To use an analogy, the Net Overseas Migration rate has far wider significance for Australian society than the Official Cash Rate – but far less effort goes into regulating it.

Migration needs a single, authoritative focal point within government. Australia should re-establish a standalone Immigration Department with a Cabinet-level Minister to maintain regulatory frameworks, allocate resources, and ensure parliamentary oversight.

How migration really works:

The other key challenge for migration management is poor public understanding of migration itself.

Media coverage is dominated by sensationalists lacking expertise, who wrongly attribute every problem to migrants. One week inflation is caused by too few migrants driving up wages. The next, inflation is caused by too many migrants driving up rents. Somehow, miraculously, migrants can both steal your job while bludging off the dole at the same time.

It’s mystifying how migrants can simultaneously occupy these opposite states of being in the public mind. Forget Schrödinger’s Cat. Quantum physicists should be studying Schrödinger’s Immigrant.

Jests aside, these media characterisations don’t make sense and aren’t based on facts. But such misinformation is widespread. It is often weaponised on social media by extremists seeking to undermine Australia’s social cohesion and democratic decision-making.

The tone of migration debate has deteriorated partly due to declining migration research and training capacity. We aren’t teaching enough people how migration really works.

Australia aspires to compete in the migration field with countries like Canada. But we have not kept pace with their significant investments in high-quality migration research and education institutes.

Australia has nothing comparable to the Canadian Government’s recent investment of A$111 million in the ‘Bridging Divides’ program, dedicated to understanding the challenges of migrant integration in the mid-21st century.

To lead the world in understanding and managing migration, Australia should match Canada’s efforts and establish a National Migration Institute, to conduct research, educate experts, and properly inform the public.

It’s remarkable that such an institute does not exist, because few issues are closer to Australia’s national identity, and its place in the world, than the issue of human migration.

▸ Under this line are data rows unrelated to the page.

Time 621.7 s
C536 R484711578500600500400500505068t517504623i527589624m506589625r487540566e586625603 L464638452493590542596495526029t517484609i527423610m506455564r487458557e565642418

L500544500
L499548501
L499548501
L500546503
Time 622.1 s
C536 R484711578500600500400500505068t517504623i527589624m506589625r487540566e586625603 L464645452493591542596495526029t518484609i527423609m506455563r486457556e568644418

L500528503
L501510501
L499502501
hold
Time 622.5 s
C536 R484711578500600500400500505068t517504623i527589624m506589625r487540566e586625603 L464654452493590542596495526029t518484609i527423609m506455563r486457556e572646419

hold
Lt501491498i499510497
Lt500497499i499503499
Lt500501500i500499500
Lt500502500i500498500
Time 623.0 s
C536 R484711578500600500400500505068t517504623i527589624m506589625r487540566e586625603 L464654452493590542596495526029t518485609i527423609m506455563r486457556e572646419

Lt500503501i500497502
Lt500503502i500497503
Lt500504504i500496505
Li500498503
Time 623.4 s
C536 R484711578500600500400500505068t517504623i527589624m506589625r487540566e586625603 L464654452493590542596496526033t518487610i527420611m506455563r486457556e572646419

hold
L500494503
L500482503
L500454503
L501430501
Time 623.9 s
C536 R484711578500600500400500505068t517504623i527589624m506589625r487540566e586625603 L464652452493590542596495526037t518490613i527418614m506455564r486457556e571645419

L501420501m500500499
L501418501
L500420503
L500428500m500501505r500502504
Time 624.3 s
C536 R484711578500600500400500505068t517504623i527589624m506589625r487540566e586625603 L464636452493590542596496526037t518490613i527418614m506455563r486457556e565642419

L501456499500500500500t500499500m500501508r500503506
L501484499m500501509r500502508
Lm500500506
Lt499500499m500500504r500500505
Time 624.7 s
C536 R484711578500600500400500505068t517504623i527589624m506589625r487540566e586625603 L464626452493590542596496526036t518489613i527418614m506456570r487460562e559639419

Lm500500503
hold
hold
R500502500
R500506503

The majority of Australians are either born overseas or have a parent born overseas.

Building a resilient migration system

Maintaining the migration system requires more than brief consultations every three decades.

It requires independent institutions to generate reliable knowledge about the issue, and strong statutory authorities to coordinate government action. Neither of these currently exist.

Thankfully, the Government is promising many long overdue changes to migration policy. But fixing the migration system will require a step change in the level of priority given to understanding and managing the issue.

It will require a standalone immigration department led by a senior Cabinet minister to restore whole-of-government coordination, and something like a National Migration Institute to improve public understanding of how migration really works.